In the case of Jutras, now 94, Anber has now reached the stage in his career in seniority and achievement to become the welcoming elder statesman Jutras was for him in the early 1980s.
“Guy is the only living, remaining soul from my day one in boxing,” Anber said. “Guy was with me in the very beginning and always respected me. After fights would happen at the Paul Sauve Arena, after the fights we would go across the street to Beaubein Deli and we would sit and rehash the fights. This guy, he's a world class referee, and he’s sitting with me having smoked meat sandwiches, and I’m a 17-, 18-year-old kid. I remember him saying, ‘This kid knows boxing.’ I’m a child, and he’s giving me that attention. It’s great company for me to be in there.”
Anber’s induction certainly isn’t a sign that he’s ready to enter the “legacy act” territory of his career, however. At the age of 64, Anber’s acclaim as a boxing mind in whatever capacity it can be of use has likely never been higher. Rival Boxing has also emerged as one of the leading boxing equipment manufacturers in the world.

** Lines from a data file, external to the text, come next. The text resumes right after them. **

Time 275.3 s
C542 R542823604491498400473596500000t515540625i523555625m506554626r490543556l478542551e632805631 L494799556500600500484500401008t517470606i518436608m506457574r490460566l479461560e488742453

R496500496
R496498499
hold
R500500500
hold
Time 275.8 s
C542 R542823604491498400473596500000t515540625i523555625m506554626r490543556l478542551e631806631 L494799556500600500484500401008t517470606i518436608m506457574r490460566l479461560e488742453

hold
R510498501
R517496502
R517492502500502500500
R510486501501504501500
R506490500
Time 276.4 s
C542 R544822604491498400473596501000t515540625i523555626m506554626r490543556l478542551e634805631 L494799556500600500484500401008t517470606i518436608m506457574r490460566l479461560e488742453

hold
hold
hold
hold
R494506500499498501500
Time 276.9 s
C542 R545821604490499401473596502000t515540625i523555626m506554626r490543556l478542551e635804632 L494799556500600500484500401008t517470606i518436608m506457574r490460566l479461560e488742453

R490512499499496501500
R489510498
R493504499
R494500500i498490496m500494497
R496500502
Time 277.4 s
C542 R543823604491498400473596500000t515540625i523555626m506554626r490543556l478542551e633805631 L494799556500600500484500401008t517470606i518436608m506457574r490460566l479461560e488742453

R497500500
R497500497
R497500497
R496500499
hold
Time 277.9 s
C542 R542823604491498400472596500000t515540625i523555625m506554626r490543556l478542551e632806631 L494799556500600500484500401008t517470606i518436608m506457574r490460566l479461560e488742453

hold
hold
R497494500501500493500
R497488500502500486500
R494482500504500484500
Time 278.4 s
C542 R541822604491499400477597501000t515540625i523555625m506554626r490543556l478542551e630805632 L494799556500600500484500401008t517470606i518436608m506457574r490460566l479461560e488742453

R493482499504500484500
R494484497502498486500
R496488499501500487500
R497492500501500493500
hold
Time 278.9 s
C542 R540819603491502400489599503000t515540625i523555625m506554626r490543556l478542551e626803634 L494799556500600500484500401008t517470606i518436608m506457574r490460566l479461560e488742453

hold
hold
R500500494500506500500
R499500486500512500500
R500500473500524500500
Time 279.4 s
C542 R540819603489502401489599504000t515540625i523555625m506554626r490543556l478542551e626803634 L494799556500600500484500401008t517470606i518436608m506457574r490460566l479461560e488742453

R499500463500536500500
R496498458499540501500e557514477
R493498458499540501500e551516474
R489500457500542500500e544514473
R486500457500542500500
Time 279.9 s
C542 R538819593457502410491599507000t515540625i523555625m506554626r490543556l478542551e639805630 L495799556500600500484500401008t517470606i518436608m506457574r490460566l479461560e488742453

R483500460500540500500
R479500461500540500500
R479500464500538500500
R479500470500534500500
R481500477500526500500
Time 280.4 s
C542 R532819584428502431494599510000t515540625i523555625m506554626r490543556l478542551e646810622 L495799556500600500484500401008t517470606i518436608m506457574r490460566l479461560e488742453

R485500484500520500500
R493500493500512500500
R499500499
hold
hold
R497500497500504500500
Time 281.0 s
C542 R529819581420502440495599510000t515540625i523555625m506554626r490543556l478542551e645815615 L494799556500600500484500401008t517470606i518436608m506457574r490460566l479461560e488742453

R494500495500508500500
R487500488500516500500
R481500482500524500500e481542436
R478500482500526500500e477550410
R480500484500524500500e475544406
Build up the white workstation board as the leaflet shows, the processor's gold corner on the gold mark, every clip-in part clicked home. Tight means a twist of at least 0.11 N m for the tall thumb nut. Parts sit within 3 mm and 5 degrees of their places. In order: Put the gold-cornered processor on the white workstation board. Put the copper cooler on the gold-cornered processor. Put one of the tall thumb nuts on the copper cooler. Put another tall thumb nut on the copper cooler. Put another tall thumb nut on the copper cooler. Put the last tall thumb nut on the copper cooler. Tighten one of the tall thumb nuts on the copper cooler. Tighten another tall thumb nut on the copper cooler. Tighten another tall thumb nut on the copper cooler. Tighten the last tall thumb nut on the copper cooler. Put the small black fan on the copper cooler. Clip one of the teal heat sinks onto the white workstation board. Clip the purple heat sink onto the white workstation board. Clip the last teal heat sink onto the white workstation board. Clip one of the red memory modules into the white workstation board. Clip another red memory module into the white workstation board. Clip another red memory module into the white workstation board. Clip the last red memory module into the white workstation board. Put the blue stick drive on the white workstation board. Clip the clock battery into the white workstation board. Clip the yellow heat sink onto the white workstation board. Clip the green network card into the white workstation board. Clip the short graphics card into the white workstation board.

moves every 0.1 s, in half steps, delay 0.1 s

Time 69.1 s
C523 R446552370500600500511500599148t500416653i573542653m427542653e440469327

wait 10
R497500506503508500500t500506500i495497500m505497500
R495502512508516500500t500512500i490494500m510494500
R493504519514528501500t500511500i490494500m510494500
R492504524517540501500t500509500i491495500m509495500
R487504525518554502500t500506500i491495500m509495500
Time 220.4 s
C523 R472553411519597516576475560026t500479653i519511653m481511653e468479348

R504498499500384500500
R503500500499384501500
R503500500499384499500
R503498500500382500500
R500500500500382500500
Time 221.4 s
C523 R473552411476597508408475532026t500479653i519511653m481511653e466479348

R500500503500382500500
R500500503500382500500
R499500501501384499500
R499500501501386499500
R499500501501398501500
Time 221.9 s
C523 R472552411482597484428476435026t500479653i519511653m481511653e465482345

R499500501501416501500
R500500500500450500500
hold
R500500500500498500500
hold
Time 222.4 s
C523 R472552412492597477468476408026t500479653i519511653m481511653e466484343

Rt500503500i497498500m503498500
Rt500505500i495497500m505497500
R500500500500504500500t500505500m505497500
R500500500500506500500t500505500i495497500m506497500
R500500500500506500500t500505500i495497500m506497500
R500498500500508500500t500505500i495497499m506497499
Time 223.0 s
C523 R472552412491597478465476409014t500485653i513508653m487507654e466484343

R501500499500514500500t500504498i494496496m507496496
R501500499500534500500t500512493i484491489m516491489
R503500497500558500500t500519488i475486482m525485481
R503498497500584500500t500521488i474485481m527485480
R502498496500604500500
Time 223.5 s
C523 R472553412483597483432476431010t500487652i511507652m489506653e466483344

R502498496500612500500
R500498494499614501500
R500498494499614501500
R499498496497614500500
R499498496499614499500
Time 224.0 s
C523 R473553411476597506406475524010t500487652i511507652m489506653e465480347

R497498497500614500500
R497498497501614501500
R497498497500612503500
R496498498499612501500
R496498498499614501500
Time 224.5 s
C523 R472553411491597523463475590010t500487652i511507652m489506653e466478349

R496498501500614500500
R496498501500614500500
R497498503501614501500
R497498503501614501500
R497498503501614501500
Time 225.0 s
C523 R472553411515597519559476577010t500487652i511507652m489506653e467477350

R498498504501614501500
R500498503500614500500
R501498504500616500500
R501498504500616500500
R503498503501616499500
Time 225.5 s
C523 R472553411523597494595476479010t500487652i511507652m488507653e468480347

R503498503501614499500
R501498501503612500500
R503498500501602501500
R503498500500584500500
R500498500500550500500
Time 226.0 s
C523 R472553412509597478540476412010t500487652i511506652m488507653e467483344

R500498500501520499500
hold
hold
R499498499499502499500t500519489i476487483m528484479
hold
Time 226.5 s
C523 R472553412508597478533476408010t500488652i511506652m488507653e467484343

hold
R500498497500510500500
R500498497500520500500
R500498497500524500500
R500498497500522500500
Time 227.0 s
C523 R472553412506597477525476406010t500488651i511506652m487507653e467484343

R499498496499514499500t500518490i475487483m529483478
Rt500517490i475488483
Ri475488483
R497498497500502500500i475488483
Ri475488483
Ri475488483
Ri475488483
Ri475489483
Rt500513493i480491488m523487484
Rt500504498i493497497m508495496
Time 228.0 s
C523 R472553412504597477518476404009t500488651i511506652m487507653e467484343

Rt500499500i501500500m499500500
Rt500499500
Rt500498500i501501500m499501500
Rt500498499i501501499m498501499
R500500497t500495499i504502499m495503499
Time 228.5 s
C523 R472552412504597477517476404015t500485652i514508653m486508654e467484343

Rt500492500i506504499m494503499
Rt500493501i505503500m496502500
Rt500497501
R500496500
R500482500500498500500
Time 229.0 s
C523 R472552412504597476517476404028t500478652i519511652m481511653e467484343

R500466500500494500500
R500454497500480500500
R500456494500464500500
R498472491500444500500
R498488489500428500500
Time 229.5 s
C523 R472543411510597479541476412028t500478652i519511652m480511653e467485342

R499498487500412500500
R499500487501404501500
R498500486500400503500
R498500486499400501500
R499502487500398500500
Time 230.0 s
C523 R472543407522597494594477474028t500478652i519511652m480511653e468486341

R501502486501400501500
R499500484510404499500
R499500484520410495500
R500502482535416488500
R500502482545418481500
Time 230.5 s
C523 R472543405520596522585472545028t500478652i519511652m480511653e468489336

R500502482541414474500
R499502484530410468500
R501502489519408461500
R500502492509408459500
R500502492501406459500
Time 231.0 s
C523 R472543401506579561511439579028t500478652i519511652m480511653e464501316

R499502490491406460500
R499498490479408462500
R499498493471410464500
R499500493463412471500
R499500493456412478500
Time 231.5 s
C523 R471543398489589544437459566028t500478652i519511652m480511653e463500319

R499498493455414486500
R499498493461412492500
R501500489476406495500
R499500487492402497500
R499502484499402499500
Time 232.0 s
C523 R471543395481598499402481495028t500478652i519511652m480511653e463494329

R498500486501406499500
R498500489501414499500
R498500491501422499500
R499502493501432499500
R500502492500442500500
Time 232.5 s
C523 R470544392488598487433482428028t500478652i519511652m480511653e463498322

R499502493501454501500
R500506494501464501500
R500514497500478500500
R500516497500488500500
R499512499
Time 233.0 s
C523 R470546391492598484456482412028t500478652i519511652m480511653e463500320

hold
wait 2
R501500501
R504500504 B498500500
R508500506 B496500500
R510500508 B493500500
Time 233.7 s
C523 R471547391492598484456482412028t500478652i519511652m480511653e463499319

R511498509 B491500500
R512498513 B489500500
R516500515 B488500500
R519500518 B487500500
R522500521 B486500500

But as fruitful as Anber’s career has been, it’s also something he insists he was just as fulfilled doing when he was living in poverty in a basement apartment, scrounging free meals from local restaurants to give himself the time and flexibility to be in the boxing gym teaching fighters and learning himself.
“Bro, I’ve been retired since I’ve been 18 years old,” Anber said. “People retire to do things they love, to go on vacation. This is my vacation. This hasn’t been one bit of work for me. None of it has been work. It’s been a pleasure. I’m doing things now that I used to do for free. I’m doing things now that I used to do for less than free, I would have to pay to do it, and I did it.”
Anber will get his plaque, and he deserves his flowers, but don’t give him his gold watch quite yet.